腕頭静脈は人体の静脈系における重要な構成要素で、以下の特徴を持ちます:
まれに、左腕頭静脈が異常な経路を示す例があります。これは大動脈後性左腕頭静脈と呼ばれ、左腕頭静脈が上行大動脈の後ろを横切って右腕頭静脈に合流する状態を指します。
『日本人のからだ(大久保真人 2000)』によると
上大静脈は正常に形成されていますが、その源流である左腕頭静脈が異常な経過を示す例が報告されています。その例では、左腕頭静脈が上行大動脈の後ろを横切って右腕頭静脈に合流しています。これは大動脈後性左腕頭静脈(postaortic left innominate or brachiocephalic vein)と呼ばれています。このような例は非常に稀で、海外の文献を含めて13例、日本ではAdachi(1933)の2例、北村ら(1981)、吉田・福山(1975)、Yoshida et al. (1984)、楠元ら(1992)など数例の報告しかありません。
この異常例の特徴は、左腕頭静脈が大動脈弓の下で上行大動脈の後ろを左から右に横切った後、右腕頭静脈に合流して上大静脈が形成されることです。しかし、左腕頭静脈が必ずしも大動脈弓の下を通るわけではなく、上を通ることもあります。
左腕頭静脈の経過については、Adachi(1933)による2型、北村ら(1981)による4型の分類があり、Yoshida et al. (1984)は後者に第5型を追加しました(図96)。それによると、海外の報告例を含む13例の左腕頭静脈の経過は以下の通りです。
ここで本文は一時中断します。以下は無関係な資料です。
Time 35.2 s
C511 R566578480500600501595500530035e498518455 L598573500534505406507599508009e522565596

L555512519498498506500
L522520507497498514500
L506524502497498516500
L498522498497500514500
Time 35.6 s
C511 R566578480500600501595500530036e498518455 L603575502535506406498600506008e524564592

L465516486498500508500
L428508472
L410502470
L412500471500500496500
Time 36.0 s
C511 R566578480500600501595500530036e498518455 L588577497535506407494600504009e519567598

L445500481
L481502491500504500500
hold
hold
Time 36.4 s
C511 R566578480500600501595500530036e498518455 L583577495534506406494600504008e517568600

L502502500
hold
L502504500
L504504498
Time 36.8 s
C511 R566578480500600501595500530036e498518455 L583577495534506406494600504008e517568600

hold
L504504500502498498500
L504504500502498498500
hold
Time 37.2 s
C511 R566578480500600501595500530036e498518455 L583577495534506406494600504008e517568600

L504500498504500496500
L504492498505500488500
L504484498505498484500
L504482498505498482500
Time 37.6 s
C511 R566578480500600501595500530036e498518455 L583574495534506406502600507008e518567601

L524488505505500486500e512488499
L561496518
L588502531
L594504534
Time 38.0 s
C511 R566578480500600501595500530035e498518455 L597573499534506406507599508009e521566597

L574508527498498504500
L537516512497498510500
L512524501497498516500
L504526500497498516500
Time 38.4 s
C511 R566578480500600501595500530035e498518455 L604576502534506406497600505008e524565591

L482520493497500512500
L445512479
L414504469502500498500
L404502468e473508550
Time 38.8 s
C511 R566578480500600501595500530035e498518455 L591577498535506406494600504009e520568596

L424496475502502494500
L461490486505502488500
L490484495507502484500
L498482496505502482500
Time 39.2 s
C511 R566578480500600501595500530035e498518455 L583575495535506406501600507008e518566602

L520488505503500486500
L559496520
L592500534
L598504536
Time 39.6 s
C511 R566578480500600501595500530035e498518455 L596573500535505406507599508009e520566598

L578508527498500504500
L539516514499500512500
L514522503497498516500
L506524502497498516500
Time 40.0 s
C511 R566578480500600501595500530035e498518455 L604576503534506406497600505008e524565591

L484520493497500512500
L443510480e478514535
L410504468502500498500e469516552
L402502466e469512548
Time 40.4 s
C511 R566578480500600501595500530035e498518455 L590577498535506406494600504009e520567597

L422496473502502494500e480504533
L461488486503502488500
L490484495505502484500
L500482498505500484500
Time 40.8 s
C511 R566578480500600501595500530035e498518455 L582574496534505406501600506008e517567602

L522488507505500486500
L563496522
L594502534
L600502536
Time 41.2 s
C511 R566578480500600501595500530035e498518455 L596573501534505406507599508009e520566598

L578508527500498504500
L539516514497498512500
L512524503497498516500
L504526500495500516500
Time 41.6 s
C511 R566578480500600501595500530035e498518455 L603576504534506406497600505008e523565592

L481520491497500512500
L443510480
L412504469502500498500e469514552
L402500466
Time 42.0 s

I型: 大動脈弓から分岐する各動脈の腹側を通る型(正常型)。
II型: 大動脈弓から分岐する各動脈の背側を通る型(1例)。
III型: 動脈管索の内側(腹側)を通る型、足立のI型(Adachi, 1933) (7例)。
IV型: 動脈管索の外側(背側)を通る型、足立のII型(Adachi, 1933) (1例)。
V型: 大動脈後性左腕頭静脈(III型およびIV型)に加えて、他の循環器系の異常を伴う型(4例)。